Since the Oregon Lottery introduced its Scoreboard online sports betting service in October 2019, the results have been underwhelming.
Gov. Kate Brown may have a solution for that, as she’s pushing for mobile wagering expansion with a new bill.
If the bill becomes law as is, it could change the landscape of legal online sports betting in Oregon greatly. In many ways, it could be a marked improvement.
There are some questions to answer about the potential future as well.
What’s in Gov. Brown’s online sports betting bill?
HB 2127 would immediately change state law in several ways.
First, it would hand regulatory duties to the Oregon Racing Commission. That wouldn’t mean Scoreboard, overseen by the Oregon Lottery, would cease operations. But it could have new competition.
The racing commission could give licenses to accept wagers on sporting events to any number of companies and set the standards for licensure. While it does not put a cap on the number of licenses, it does limit license fees to no more than $50,000 annually.
The bill also calls for a repeal of the state’s ban on betting on collegiate events. In addition, it compels future licensees to purchase official league data to set in-game wagers.
The bill doesn’t specify a tax rate for aggregate revenue. It also does not contain any language pertaining to advertising standards or ineligible persons who have tangible connections to sporting events. This bill would leave that to the commission to decide, should the measure become law.
This bill puts the Oregon Racing Commission in a position to interpret an unusual block of text. There is little precedent for commission members to draw on in this situation.
An additional fee, other than a tax on revenue?
One part of the bill is peculiar. Depending on how the commission interprets the language, it could further harm the ability of sportsbook operators in Oregon to compete with illegal wagering channels.
The section reads:
“An additional fee not to exceed 10 percent of gross sports wagering receipts shall be assessed upon each sports wagering licensee. Seventy-five percent of the additional fee assessed under this paragraph shall be paid to the General Fund in the State Treasury to the credit of the Oregon Racing Commission Account. The remaining 25 percent of the additional fee assessed under this paragraph shall be allocated by the commission to support the racing industry.”
If not for the “additional fee” phrase, this could read as a direction on how to delve out tax funds. However, those two words change everything.
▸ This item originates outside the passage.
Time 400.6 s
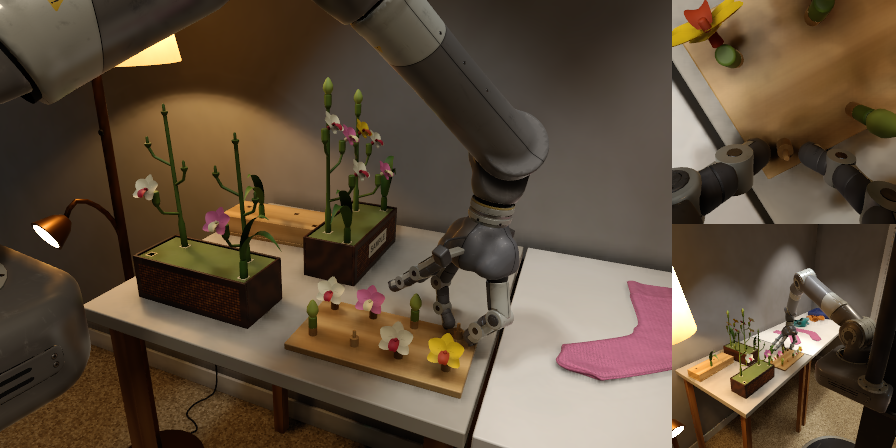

That phrase seems to suggest that this extra 10% fee would be levied upon revenue on top of whatever general revenue tax the commission decides to impose.
How could this language affect Oregon sports betting?
On its face, that could guarantee more revenue for the state. However, that plan could actually backfire. That could handcuff sportsbook operators by what may amount to a national-high tax rate. That could limit the ability of operators to offer competitive odds and promotions to customers.
That, in turn, could motivate some bettors in the state to continue to use illegal bookies or offshore websites. As a result, the revenue that legal books would produce, and ultimately get taxed, would be paltry.
While a single-operator system isn’t doing much for the state right now, as it actually lost $2 million over the first six months of Scoreboard’s operation, the state has to balance its interest in taxation with allowing new operators to build a customer base for themselves in the state.
Expansion, if done right, could accomplish that goal.